= Tom Smith (engineer) =

British aerospace engineer (1927–2012)

Thomas William Smith (27 March 1927 – 3 October 2012) was a British aerospace engineer, and the team leader of the proposed BAC MUSTARD (Multi-Unit Space Transport And Recovery Device) reusable spacecraft design.

==Early life==
He was born in Old Clee, Grimsby. He attended the Grimsby Wintringham Boys' Grammar School, since 2007 the Oasis Academy Wintringham. He studied Aeronautical Engineering at Queen Mary College in east London.

==Career==
After graduation in 1948 he worked for a year for the Gloster Aircraft Company.

===BAC===
He joined English Electric in 1949. Working under Sir Frederick Page, he worked on the English Electric Lightning. Later he was one of the leaders of the team that developed the BAC TSR-2, which was cancelled in April 1965. He became Chief of the Aerospace Department at BAC (Preston Division) at Warton.

The MUSTARD hypersonic design had begun life as the English Electric MUSTARD at Warton in Lancashire. It would be powered by LOx (liquid oxygen) and LH2 (liquid hydrogen).
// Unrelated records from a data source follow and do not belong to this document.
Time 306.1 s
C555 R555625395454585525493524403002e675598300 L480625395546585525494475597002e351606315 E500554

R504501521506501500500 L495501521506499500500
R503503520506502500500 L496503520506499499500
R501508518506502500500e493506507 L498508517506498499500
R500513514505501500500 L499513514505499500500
After MUSTARD he worked on the SEPECAT Jaguar and Panavia Tornado, both largely BAC designs.

==Personal life==
He retired in 1990 and moved to Tetford in East Lindsey. He played table tennis competitively until the age of 50. He married Winifred McCormick in 1948 in Grimsby. They had a daughter and four sons. His wife died in 2000, and he married again in 2000, moving to East Keal. His second wife had died in 2009.